Coverage is useful for comparing models with similar selective accuracy. A model that is 95% correct on 30% coverage behaves very differently from a model that is 90% correct on 90% coverage.

Deferral Alignment¶

Deferral alignment compares model abstentions against should_abstain metadata.

Case	Meaning
`defer_when_needed`	model abstained on a case marked risky or ambiguous
`answer_when_safe`	model answered on a case not marked risky
`answer_when_should_defer`	model answered when it should have deferred
`abstain_when_should_answer`	model abstained unnecessarily

This is one of Krisis' core safety metrics because it measures whether the model is selectively cautious rather than simply cautious everywhere.

For CKD v0.2, should_abstain can mark:

eGFR values close to staging thresholds
binary CKD labels that conflict with eGFR-derived stage
synthetic progression cases with ambiguous trajectories

The model does not see should_abstain

should_abstain is evaluation metadata. It is used for scoring, not exposed as an answer key in the prompt.

Calibration¶

Expected Calibration Error¶

Expected Calibration Error measures mismatch between stated confidence and observed correctness.

If a model says it is 80% confident on a group of similar answers, roughly 80% of those answers should be correct. ECE summarizes the gap across confidence bins.

Krisis stores bin-level details in JSON output so calibration can be plotted.

Brier Score¶

Brier score measures squared error between confidence and correctness for binary tasks. It is only meaningful when labels and predictions are binary, such as CKD detection.

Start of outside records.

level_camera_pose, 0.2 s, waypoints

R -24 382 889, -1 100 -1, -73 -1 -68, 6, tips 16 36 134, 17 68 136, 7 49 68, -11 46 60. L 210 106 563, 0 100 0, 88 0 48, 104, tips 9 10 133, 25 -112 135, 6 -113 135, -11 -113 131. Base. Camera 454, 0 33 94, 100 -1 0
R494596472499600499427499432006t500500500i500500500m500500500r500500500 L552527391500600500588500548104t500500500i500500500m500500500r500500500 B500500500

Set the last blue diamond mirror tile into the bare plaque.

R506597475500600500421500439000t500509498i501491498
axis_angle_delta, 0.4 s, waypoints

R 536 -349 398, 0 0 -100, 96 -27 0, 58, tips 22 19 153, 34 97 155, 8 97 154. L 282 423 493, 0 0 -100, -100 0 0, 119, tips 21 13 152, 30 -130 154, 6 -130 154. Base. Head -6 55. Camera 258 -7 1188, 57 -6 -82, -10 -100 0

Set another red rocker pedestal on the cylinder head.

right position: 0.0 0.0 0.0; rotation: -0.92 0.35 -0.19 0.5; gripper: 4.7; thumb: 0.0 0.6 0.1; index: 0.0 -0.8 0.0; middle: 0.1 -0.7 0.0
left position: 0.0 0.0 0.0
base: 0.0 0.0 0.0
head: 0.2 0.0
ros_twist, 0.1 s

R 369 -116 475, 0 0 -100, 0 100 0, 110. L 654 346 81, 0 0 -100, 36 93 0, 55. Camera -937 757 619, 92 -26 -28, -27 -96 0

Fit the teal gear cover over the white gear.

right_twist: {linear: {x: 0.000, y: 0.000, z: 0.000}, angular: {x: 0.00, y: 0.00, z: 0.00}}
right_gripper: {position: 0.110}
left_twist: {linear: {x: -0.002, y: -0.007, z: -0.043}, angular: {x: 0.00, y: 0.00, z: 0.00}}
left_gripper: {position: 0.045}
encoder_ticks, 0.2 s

For staging and progression, Krisis returns nan or null for Brier score because those tasks are multiclass.

Confidence is model-reported

Krisis evaluates the confidence value returned by the model. It does not assume provider probabilities are calibrated unless a backend explicitly returns calibrated probabilities.

Recommended Reporting¶

When comparing models, report at least:

Accuracy
Balanced Accuracy
Selective Accuracy (answered only)
Abstention Rate
Answer Rate (Coverage)
Deferral Alignment
Expected Calibration Error
elapsed seconds
token total

For a preprint or benchmark table, avoid ranking models by accuracy alone.